具体的には、以下のようなメカニズムで発生します。
- 出血と溶血: 動脈瘤が破裂すると、赤血球がくも膜下腔全体に急速に広がります。これらの赤血球は数日から数週間にわたって髄液中にとどまり、徐々に溶血していきます。
- ヘモグロビンの放出: 赤血球が壊れると、その中からヘモグロビンが髄液中に放出されます。
- 色素への代謝: 放出されたヘモグロビンは代謝され、色素を持った別の分子へと変化していきます。
- オキシヘモグロビン(赤みがかったピンク色): 出血から数時間以内に検出されるようになります。
- ビリルビン(黄色): オキシヘモグロビンが酵素の働きによって分解されると、黄色のビリルビンになります。
このように、赤血球から放出されたヘモグロビンが「オキシヘモグロビン」や「ビリルビン」といった色素に分解・代謝されることで、キサントクロミーが引き起こされます。
救急外来におけるくも膜下出血の急性期対応
「いかに再破裂を防ぐか」が最大の目標となります。
死亡率と再破裂率
- 30日後までの死亡率: 45%と報告されています。
- 24時間以内の再破裂率: 9〜17%(4〜14%とする報告もあります)。
- 再破裂患者の死亡率: 再破裂を起こした70%は死亡すると報告されています
疼痛コントロールと鎮静
激しい痛みや不安・興奮は血圧上昇を招き、再破裂のリスクを高めるため、積極的な介入が必要です。
- 鎮痛:フェンタニル
- 鎮静:プロポフォールやミダゾラム、また鎮痛・鎮静作用のあるデクスメデトミジンの持続投与を行います。
- 安静:
- 環境の調整: 患者の不安を取り除くため、可能な限り部屋を少し暗くし、静かな環境を保ちます。
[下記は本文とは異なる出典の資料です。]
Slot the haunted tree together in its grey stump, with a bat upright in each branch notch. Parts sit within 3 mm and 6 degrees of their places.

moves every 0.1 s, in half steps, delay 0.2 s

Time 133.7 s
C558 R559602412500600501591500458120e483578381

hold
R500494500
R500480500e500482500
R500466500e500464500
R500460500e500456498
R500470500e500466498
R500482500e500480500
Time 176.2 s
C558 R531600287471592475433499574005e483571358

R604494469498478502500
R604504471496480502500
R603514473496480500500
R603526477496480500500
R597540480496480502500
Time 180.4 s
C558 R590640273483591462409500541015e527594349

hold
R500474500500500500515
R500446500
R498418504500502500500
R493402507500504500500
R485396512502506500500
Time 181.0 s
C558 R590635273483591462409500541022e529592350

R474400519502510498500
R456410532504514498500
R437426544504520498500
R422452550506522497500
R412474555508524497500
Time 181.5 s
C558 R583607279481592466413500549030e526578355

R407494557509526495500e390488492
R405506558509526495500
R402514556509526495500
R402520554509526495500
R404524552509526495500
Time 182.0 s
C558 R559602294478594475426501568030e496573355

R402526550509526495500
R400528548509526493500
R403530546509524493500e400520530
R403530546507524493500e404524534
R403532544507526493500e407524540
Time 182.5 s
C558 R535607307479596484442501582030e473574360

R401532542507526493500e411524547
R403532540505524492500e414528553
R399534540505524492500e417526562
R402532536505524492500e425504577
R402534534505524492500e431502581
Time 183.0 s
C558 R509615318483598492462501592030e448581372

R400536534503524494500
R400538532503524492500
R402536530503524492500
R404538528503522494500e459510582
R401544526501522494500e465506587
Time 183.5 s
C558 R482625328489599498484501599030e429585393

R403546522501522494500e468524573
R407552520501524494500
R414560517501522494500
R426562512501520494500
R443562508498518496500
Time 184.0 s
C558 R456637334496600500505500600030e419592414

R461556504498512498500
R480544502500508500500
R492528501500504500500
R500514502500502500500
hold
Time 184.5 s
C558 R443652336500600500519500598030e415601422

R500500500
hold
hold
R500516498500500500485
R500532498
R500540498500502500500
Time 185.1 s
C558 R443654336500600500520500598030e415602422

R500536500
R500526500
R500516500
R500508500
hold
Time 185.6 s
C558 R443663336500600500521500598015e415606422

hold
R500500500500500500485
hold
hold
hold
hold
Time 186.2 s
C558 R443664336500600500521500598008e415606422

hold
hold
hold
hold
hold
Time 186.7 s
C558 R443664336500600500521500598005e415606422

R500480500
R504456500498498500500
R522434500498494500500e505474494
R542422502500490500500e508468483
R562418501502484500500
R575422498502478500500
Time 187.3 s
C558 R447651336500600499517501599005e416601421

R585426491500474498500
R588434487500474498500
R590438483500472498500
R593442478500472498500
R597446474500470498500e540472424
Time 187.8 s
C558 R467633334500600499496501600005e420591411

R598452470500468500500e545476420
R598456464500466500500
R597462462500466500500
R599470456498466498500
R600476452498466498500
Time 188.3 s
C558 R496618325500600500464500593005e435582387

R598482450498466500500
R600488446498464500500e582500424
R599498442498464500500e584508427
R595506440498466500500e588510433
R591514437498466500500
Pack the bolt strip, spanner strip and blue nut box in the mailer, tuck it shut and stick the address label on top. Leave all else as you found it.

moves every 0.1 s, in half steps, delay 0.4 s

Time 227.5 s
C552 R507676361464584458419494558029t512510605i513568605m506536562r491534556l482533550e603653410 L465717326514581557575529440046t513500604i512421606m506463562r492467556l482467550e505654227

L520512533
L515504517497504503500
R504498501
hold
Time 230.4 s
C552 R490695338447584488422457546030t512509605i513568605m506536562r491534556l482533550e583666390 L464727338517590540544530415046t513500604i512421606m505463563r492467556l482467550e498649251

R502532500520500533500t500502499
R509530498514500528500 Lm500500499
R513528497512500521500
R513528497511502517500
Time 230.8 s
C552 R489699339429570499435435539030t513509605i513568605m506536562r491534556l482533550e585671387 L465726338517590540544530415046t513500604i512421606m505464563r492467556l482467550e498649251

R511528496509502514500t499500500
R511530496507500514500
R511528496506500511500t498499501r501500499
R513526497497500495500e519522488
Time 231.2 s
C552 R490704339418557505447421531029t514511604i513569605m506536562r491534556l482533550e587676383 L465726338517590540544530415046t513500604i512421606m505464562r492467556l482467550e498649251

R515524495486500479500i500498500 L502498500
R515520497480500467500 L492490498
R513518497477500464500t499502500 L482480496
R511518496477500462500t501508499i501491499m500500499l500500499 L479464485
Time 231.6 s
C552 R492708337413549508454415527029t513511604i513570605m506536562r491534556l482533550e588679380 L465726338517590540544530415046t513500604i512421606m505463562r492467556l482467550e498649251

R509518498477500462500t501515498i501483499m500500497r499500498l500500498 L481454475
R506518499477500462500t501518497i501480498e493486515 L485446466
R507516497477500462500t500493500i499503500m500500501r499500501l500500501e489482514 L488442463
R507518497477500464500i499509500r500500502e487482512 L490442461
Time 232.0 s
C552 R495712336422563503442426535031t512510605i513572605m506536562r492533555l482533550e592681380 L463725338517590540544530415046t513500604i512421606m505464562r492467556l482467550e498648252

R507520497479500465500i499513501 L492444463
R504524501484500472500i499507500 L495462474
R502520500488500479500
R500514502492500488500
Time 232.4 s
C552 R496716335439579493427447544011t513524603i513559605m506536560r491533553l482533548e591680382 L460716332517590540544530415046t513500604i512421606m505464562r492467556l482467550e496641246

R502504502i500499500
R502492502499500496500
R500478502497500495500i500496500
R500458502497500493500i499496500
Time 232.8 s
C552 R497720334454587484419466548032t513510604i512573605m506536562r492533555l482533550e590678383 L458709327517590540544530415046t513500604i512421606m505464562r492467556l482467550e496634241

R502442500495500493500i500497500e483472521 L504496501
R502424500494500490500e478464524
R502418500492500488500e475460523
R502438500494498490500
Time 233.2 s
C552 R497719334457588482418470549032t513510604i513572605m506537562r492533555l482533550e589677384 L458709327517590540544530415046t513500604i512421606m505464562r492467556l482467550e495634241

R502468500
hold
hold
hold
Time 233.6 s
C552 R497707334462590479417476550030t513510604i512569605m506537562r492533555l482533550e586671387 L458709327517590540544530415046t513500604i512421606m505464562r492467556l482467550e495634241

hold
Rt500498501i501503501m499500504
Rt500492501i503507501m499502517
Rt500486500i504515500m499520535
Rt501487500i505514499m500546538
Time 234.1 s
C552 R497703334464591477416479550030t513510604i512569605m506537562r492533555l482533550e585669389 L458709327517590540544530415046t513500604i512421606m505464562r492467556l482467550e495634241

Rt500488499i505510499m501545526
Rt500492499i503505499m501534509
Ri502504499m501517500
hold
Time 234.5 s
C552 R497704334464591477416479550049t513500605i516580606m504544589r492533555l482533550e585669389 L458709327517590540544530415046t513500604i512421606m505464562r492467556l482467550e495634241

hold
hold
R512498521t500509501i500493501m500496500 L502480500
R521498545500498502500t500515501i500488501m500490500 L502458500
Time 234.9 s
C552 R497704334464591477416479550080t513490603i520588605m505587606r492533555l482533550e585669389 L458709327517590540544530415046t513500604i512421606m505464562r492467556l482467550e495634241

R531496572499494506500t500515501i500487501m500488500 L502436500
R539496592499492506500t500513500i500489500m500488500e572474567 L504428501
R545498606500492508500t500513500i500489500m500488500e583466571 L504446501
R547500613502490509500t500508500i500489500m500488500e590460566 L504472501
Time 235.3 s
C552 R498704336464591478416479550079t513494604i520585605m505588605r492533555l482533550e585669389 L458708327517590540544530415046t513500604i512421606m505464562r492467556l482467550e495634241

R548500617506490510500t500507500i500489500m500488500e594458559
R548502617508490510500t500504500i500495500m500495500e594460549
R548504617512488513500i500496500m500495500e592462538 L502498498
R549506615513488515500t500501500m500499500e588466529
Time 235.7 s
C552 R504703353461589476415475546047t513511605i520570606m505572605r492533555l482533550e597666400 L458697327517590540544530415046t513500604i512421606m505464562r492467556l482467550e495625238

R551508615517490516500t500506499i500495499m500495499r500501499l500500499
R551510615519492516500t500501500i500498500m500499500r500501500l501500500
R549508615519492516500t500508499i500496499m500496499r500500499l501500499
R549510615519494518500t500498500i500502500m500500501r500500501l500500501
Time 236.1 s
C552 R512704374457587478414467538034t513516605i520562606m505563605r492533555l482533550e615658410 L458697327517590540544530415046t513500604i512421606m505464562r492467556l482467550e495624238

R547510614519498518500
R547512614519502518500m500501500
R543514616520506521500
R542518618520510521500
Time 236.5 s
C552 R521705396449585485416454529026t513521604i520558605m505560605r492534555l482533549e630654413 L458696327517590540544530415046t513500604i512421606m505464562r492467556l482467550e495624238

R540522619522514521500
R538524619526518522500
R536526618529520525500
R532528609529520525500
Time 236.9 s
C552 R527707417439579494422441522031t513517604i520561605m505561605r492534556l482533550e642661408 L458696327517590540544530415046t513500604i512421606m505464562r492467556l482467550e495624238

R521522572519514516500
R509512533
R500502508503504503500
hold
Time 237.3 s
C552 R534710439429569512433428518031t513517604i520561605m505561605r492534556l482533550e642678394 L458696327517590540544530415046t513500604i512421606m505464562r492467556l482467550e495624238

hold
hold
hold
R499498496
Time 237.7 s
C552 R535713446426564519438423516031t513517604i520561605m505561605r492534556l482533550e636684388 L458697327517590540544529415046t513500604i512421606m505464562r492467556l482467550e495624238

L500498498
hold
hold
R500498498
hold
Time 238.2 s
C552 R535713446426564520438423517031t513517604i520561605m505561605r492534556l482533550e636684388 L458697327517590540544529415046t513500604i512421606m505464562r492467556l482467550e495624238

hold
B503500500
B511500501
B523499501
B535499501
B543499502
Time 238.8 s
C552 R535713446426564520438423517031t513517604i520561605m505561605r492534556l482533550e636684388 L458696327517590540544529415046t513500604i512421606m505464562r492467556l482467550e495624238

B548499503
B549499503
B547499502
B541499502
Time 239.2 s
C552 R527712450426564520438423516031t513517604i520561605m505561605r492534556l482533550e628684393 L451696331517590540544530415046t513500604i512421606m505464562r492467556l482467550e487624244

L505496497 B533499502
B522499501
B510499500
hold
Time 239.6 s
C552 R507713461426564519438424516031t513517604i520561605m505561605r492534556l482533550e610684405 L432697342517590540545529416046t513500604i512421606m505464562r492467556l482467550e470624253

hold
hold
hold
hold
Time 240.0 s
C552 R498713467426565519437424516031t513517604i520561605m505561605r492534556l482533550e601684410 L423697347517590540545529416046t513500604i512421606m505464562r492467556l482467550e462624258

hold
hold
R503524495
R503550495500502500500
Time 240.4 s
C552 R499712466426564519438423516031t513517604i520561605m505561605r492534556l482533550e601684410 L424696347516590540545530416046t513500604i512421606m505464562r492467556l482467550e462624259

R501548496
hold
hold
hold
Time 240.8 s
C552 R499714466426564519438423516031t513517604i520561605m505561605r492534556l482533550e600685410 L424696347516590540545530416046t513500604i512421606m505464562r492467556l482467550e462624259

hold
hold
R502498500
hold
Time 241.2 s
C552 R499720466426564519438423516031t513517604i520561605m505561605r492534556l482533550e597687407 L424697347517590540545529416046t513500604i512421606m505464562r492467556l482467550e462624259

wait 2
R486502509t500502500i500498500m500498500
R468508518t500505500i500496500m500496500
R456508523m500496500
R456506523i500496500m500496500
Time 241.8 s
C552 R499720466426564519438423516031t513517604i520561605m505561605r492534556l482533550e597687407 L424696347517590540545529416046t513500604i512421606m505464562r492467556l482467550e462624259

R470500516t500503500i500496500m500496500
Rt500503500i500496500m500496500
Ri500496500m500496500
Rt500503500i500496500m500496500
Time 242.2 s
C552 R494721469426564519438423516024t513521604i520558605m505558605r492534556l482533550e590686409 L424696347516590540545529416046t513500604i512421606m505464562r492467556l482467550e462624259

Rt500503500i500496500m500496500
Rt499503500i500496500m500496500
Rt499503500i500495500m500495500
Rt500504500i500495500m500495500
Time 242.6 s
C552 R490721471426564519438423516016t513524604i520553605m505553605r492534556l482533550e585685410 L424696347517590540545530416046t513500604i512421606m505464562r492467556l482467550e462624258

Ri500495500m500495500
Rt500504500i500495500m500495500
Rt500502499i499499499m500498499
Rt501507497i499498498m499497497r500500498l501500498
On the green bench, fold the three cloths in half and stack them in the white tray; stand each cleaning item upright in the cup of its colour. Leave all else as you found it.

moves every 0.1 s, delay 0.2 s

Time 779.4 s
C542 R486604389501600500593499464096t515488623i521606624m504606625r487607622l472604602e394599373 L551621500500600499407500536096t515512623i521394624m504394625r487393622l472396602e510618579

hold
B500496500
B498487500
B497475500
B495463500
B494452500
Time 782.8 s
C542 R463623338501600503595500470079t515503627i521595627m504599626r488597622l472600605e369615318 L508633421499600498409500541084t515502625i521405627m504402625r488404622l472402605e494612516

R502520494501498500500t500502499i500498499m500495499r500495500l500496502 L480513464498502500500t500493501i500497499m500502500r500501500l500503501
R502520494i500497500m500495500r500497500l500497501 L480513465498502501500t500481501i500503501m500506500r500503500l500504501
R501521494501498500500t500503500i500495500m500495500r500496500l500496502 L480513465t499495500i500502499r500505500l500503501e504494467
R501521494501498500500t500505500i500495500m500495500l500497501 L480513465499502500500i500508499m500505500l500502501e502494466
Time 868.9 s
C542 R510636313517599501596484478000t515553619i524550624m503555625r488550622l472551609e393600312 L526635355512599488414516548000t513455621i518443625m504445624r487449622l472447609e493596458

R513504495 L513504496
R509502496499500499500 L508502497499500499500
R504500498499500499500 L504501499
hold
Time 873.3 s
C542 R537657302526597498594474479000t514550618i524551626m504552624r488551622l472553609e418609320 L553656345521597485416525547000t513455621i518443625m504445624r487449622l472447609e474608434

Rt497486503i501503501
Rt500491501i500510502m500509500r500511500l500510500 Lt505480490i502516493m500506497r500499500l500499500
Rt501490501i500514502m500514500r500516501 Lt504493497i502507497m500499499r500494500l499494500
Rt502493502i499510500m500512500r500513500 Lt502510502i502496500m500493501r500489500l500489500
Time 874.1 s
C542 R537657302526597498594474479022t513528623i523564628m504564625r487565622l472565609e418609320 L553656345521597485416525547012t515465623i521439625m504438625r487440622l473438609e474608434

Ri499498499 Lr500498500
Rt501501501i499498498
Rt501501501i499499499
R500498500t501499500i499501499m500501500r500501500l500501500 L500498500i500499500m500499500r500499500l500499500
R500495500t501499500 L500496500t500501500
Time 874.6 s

- 刺激を少なくする: CT検査で確定診断がついた際、「急がなければ!」と慌ててストレッチャーで振動などの刺激を与えてしまうのは悪手です。物理的な刺激を加えることで院内で再破裂を起こす恐れがあるため、なるべく刺激を与えずに救急室に戻すよう細心の注意を払います。
血圧コントロール
- 降圧目標: 収縮期血圧を160 mmHg未満、または平均動脈圧(MAP)を110 mmHg未満にコントロールすることが日本のガイドライン等で推奨されています。しかし、再破裂例の多くがSBP 120〜140 mmHgで発生しているというデータから、それ以下(120〜140 mmHg未満)を目標に降圧することが妥当とする見解もあります。
- 使用薬剤: ニカルジピンなどのカルシウム拮抗薬の持続投与が一般的です。
ニカルジピン(ペルジピン®)1~2 mg を iv 後,2 mg/hrで開始します。
静脈炎が起きやすいので生食で希釈します。また配合変化あり基本単独ルートで投与します。
- 注意点: くも膜下出血の重症例では頭蓋内圧が亢進しています。この状態で急激かつ過度な降圧を行うと、脳灌流圧が低下し、致命的な脳虚血を引き起こす危険があるため、神経学的所見やバイタルを厳密に観察しながらコントロールをします。